The other thing to note about this is that if you make link-encryption legal while making end-to-end encryption illegal, you haven't actually accomplished much in regards to technology. Both systems use the same encryption algorithms and methods, they just configure that encryption differently. So OpenSSL or Crypto++ or whatever will still be libraries that would be legal to use since they are required for usage in TLS, but you could easily use those libraries to do full end-to-end encryption, and terrorists and pedophiles will be able to use those algorithms just fine. It might be black-market software at that point but who cares to them, they are already committing heinous crimes, whats to stop them from breaking an encryption law that even university professors would be willing to break?

Anyway back to your question (and off the topic of link-encryption and this article since I derailed the conversation accidentally), encryption for government use only is not practical since basically you'd be handing criminals and non-criminals alike a big pile of your credit card information and passwords without them needing to try. Right now they have to bypass or break encryption (likely bypass) to get at that kind of information and if the company does the encryption correctly it would be near impossible to get at.

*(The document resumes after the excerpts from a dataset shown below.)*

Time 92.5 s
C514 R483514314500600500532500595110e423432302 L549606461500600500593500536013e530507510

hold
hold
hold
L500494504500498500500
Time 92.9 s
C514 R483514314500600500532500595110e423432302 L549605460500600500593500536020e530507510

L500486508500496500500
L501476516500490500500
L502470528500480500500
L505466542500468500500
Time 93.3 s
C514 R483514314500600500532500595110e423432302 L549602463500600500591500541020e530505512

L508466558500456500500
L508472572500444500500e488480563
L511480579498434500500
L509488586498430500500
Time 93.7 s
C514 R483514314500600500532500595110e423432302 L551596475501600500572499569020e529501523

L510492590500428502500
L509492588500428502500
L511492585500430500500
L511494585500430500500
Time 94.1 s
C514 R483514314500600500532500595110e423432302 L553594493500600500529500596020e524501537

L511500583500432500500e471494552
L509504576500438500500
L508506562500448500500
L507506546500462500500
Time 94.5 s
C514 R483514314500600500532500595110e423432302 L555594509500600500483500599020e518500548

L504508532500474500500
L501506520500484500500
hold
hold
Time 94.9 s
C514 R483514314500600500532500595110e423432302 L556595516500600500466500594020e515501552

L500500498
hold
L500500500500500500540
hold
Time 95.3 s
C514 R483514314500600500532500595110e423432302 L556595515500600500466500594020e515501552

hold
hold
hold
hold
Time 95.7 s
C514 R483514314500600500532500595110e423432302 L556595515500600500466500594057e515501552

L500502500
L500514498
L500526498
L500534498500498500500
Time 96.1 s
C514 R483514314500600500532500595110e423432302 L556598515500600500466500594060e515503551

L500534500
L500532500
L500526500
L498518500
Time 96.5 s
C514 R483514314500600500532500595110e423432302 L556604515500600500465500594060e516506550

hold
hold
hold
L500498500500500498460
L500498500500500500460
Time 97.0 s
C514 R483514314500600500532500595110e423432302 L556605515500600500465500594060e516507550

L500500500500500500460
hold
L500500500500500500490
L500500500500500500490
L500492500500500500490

Also think about DRM mechanisms. The only way that these systems work is through encrypting their media content on the disk and having a system of decrypting it on individual players. This is the only actual way to perform this kind of protection. So, do you think media companies would be very happy to hear, "DRM is now illegal to produce"? Actually it conflicts with existing laws, so it's not even possible to pass a blanket no-encryption law. They could add a list of exceptions, though, which would just end up being completely silly and restrict the development of new technology.